Seth Resler, who as Digital Dot Connector for Jacobs Media owns the coolest title in the industry, presented a tutorial for radio in starting a podcast. There was much learning to be had in his 12 essential steps.

Christian Schalt.

RAIN Summit Austin reached across the ocean for the RAIN Reveal, a segment for introducing new and innovative products or services. Christian Schalt (Next Level Audio, Germany) and Rudiger Landgraf (KRONEHIT, Austria) collaborated to describe Skip FM, a technology that brings sophisticated song-skipping to radio simulcasts. It put new light on the “Simulcasting is not a strategy” idea.

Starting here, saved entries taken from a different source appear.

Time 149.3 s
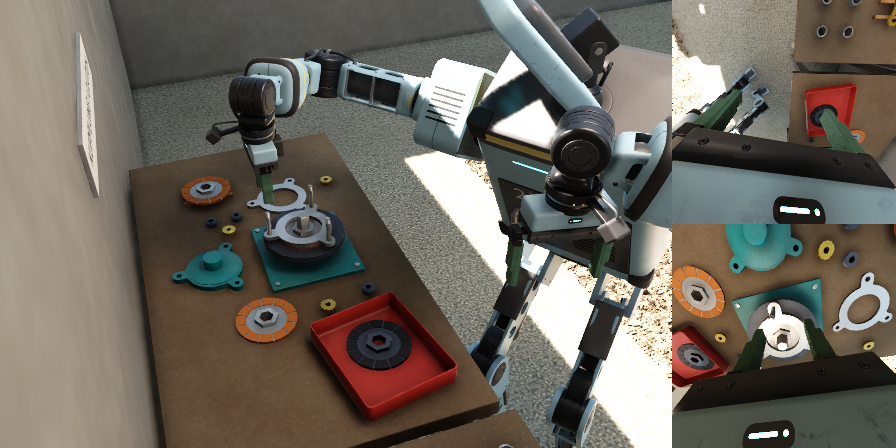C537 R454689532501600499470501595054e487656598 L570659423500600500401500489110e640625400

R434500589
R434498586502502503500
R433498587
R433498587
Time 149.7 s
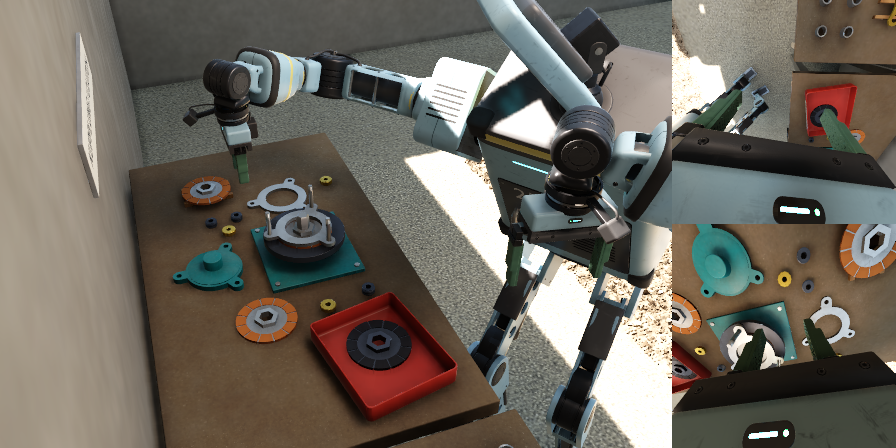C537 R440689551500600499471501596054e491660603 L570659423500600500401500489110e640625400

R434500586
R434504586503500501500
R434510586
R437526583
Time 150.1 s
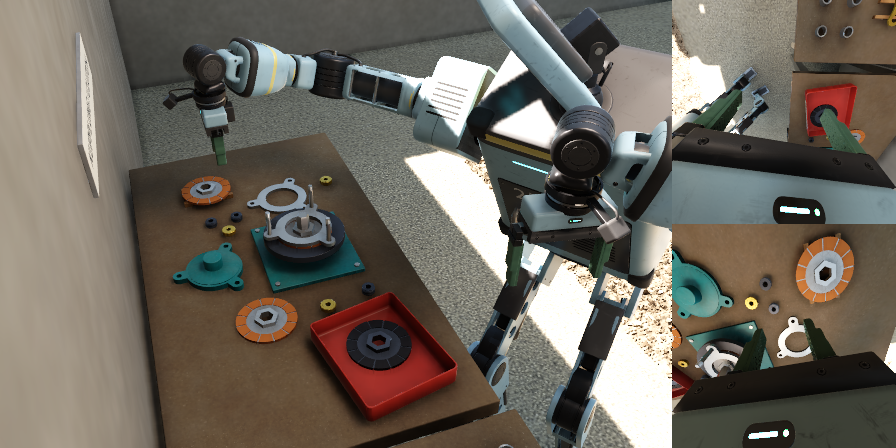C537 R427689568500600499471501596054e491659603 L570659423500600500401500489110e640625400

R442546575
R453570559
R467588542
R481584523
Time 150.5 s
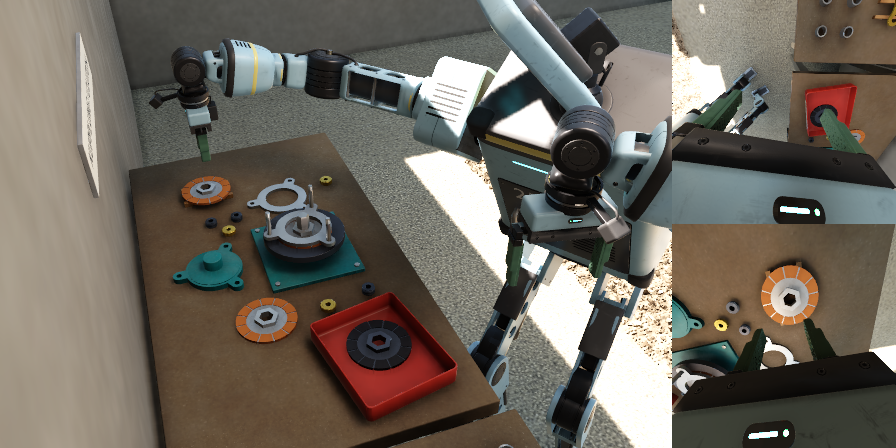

Jed Williams of the Local Media Association led the day’s second panel discussion, about radio’s digital initiatives. His panelists were John Rosso (Triton Digital), Carolyn Gilbert (Nuvoodoo), Vince Benedetto (Bold Gold Media), and Mark Preston (Bonneville). John Rosso voiced a stern admonishment to radio¬†not to relegate podcast development to a B-team of talent; in what might be described as a don’t-boil-the-ocean sentiment, Rosso advised focusing large organizational effort around a single strategy. Mark Preston discussed his intention to test the subscription model for Bonneville’s portfolio of archived content and podcasts. Carolyn Gilbert rhapsodized about the creative potential in young people who might already be associated with a station. Vince Benedetto spoke with authority about social strategy, as one of his stations has achieved 900,000 Facebook followers.

The day ended with a conversation between broadcast attorney David Oxenford and SoundExchange General Counsel Colin Rushing. While the dialogue was fairly advanced, the room was responsive to Rushing’s explanations of how audio royalties work.

The conference was followed by the RAIN Summit Cocktail Reception, long known as an important annual networking opportunity.

Brad Hill

One Comment

  1. As I said in response to another story, the fact that AM/FM radio companies not only attended the RAIN Summit, but had staffers on panels, demonstrated the folly of the Larry Miller report about radio & digital. The thing I’ll point out again is that there is more to digital radio than music distribution. The key elements being discussed here are original content creation for digital, not simply taking someone else’s content and streaming it. That creation costs money, and demonstrates the investment in digital. The other thing I notice with RAIN’s coverage is where was NPR in Miller’s report? They have a huge digital presence, and a big part of it has to do with music. Just because they are non-commercial doesn’t mean their primary medium isn’t AM/FM. But they are offering their digital content to augment their broadcast presence. That’s what iHeart, CBS, Townsquare, and other companies are doing. Radio is not a one-or-the-other thing. It’s broadcast AND digital. It’s multi-platform presentation, because that’s how the audience consumes content, from multiple sources. Someone needs to explain that to Larry Miller.